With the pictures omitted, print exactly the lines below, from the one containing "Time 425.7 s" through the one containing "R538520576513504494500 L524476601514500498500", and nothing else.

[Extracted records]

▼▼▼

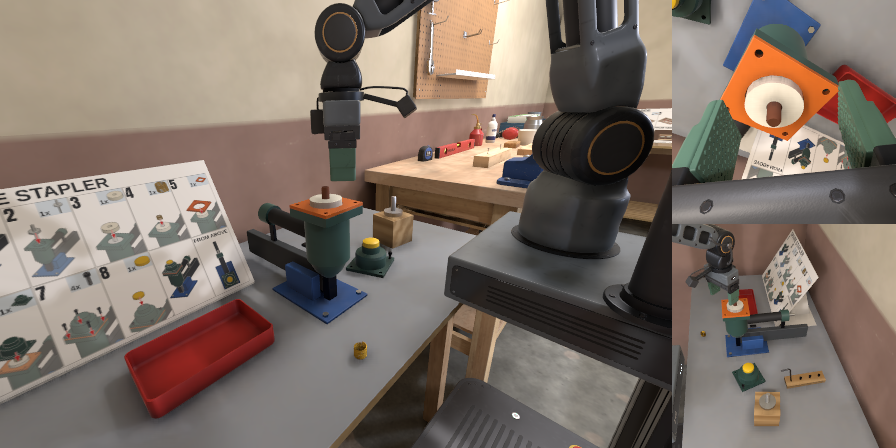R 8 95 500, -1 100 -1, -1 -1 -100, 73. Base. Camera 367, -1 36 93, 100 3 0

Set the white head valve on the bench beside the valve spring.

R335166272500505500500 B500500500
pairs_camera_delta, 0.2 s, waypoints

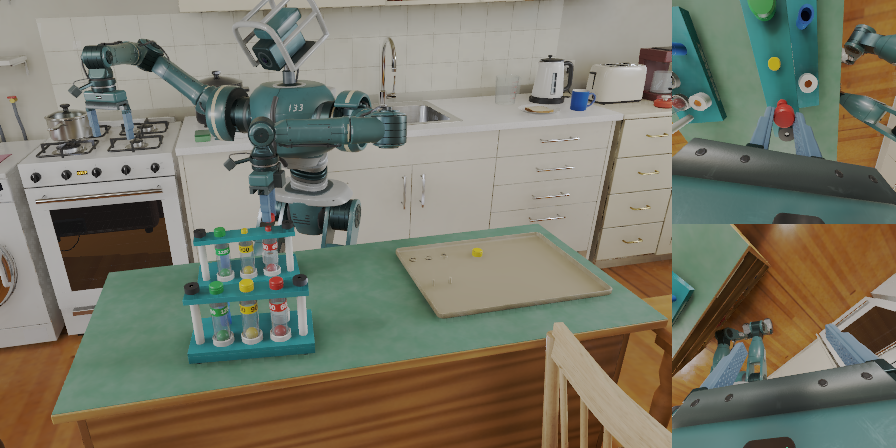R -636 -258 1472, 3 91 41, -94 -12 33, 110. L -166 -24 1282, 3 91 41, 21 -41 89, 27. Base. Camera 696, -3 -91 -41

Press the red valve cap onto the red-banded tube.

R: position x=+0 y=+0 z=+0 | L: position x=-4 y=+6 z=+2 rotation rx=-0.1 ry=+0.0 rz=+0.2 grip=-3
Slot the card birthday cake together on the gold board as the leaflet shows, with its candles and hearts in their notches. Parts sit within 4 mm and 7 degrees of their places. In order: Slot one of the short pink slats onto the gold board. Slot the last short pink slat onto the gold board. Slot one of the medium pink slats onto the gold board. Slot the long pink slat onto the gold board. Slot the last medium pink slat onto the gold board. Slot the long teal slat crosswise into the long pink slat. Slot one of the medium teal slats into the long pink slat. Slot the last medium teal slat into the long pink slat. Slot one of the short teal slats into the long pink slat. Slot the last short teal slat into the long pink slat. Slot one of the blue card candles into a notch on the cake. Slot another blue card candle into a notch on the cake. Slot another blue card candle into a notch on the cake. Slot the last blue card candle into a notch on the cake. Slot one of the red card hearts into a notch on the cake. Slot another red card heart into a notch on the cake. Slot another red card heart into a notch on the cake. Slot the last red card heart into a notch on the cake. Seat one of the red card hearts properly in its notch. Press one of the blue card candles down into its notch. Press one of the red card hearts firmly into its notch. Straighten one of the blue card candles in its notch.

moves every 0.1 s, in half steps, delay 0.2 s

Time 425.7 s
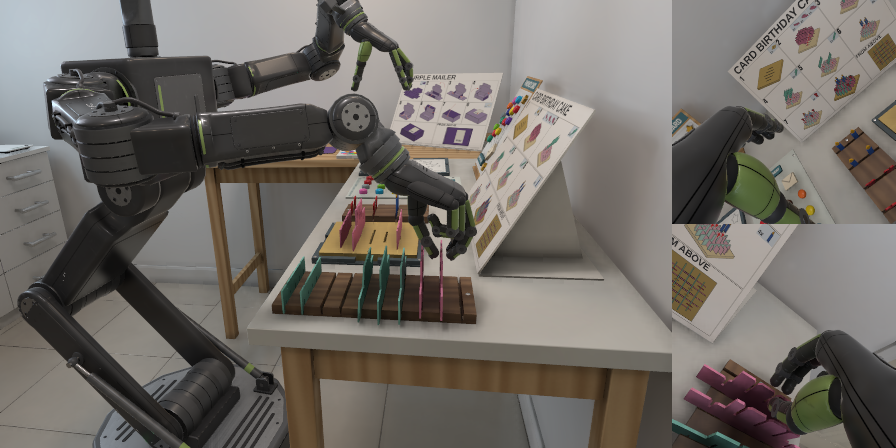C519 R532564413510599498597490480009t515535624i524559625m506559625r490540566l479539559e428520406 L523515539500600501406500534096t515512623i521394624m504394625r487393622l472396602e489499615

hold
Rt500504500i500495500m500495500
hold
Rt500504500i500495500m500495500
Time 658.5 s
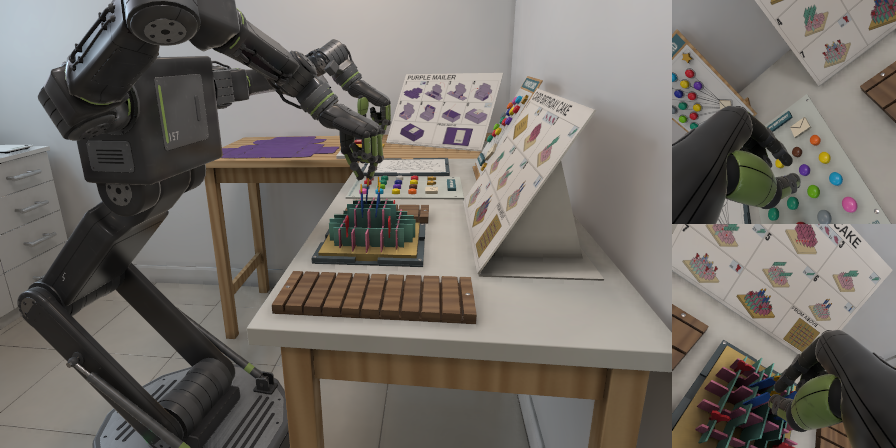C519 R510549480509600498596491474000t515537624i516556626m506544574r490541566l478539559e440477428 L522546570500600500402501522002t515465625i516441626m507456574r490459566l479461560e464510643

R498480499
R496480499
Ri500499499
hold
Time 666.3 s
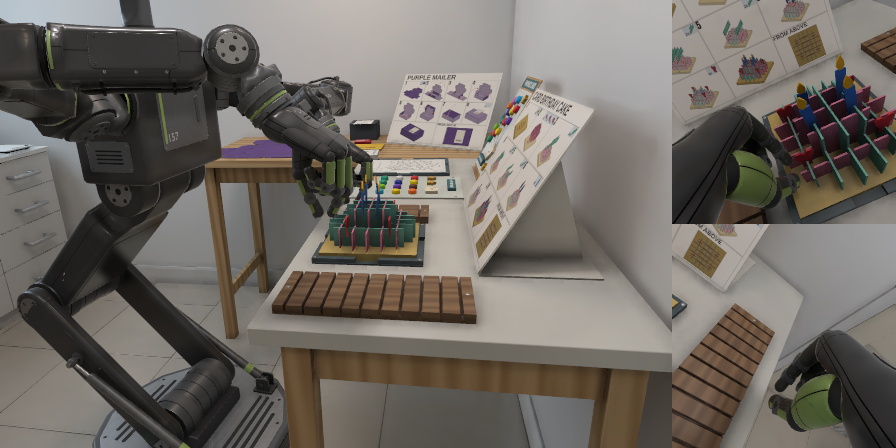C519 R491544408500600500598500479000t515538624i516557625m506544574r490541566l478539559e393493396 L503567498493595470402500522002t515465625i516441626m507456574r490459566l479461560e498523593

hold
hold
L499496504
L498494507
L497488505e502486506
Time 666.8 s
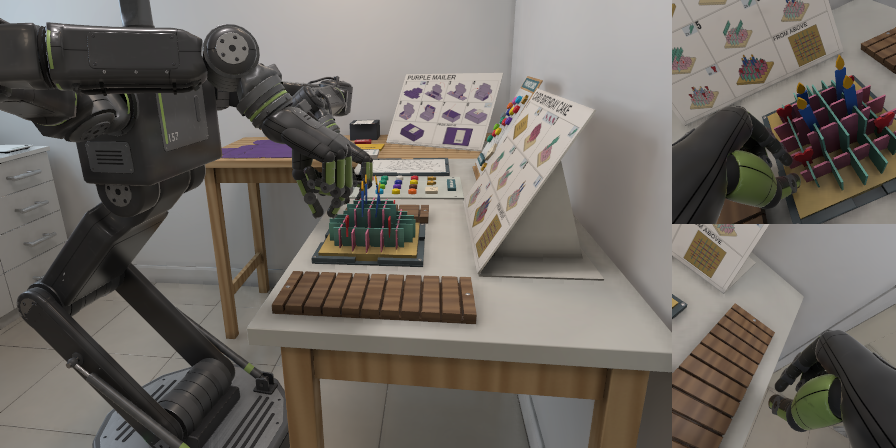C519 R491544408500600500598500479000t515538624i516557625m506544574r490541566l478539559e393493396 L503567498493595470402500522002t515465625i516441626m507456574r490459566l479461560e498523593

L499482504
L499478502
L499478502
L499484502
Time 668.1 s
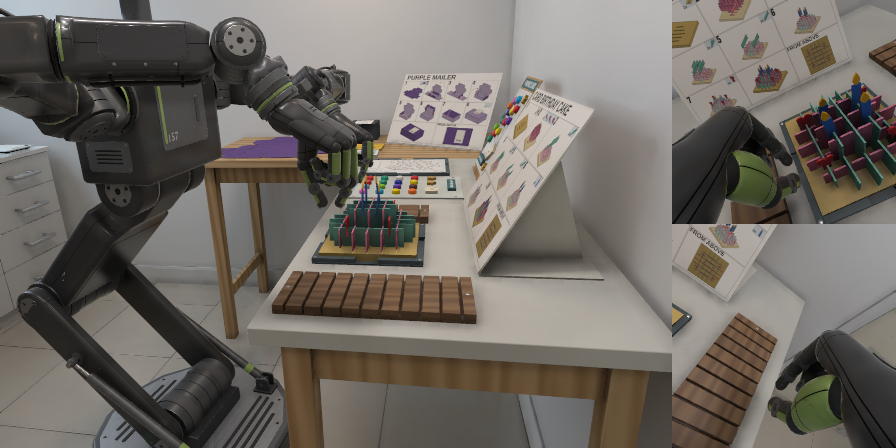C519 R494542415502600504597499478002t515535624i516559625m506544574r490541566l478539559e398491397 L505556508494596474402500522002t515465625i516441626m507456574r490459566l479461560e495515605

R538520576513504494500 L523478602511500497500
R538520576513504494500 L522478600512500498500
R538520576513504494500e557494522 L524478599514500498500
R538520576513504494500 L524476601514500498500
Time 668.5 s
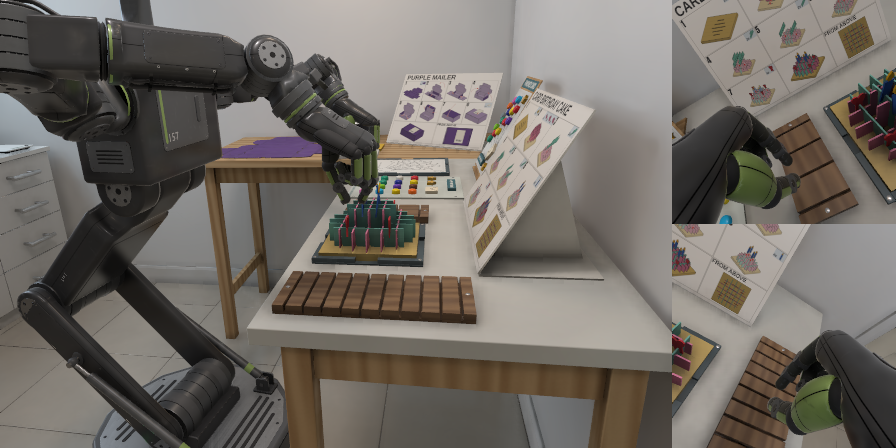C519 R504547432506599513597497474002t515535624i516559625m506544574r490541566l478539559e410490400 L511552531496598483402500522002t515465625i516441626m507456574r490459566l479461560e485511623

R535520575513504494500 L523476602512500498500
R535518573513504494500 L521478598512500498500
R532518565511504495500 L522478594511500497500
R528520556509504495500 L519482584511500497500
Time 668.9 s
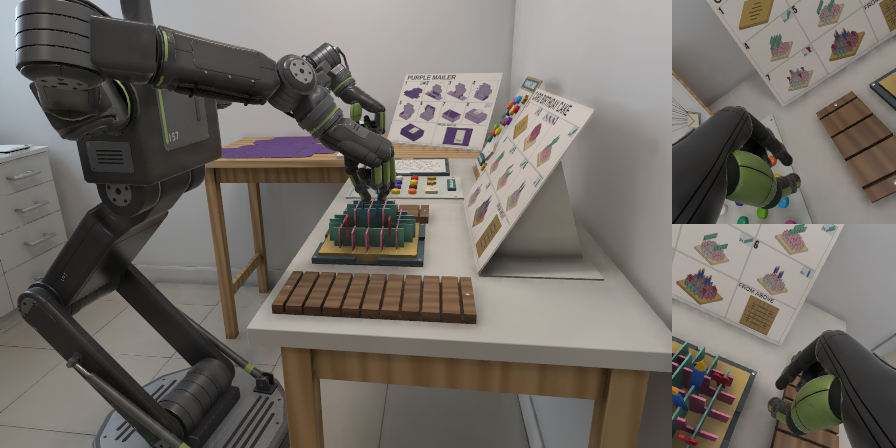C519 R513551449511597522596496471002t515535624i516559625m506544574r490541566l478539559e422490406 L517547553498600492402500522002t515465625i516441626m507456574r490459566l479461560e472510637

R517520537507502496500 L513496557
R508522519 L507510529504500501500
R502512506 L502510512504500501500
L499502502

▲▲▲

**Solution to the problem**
Time 425.7 s
C519 R532564413510599498597490480009t515535624i524559625m506559625r490540566l479539559e428520406 L523515539500600501406500534096t515512623i521394624m504394625r487393622l472396602e489499615

hold
Rt500504500i500495500m500495500
hold
Rt500504500i500495500m500495500
Time 658.5 s
C519 R510549480509600498596491474000t515537624i516556626m506544574r490541566l478539559e440477428 L522546570500600500402501522002t515465625i516441626m507456574r490459566l479461560e464510643

R498480499
R496480499
Ri500499499
hold
Time 666.3 s
C519 R491544408500600500598500479000t515538624i516557625m506544574r490541566l478539559e393493396 L503567498493595470402500522002t515465625i516441626m507456574r490459566l479461560e498523593

hold
hold
L499496504
L498494507
L497488505e502486506
Time 666.8 s
C519 R491544408500600500598500479000t515538624i516557625m506544574r490541566l478539559e393493396 L503567498493595470402500522002t515465625i516441626m507456574r490459566l479461560e498523593

L499482504
L499478502
L499478502
L499484502
Time 668.1 s
C519 R494542415502600504597499478002t515535624i516559625m506544574r490541566l478539559e398491397 L505556508494596474402500522002t515465625i516441626m507456574r490459566l479461560e495515605

R538520576513504494500 L523478602511500497500
R538520576513504494500 L522478600512500498500
R538520576513504494500e557494522 L524478599514500498500
R538520576513504494500 L524476601514500498500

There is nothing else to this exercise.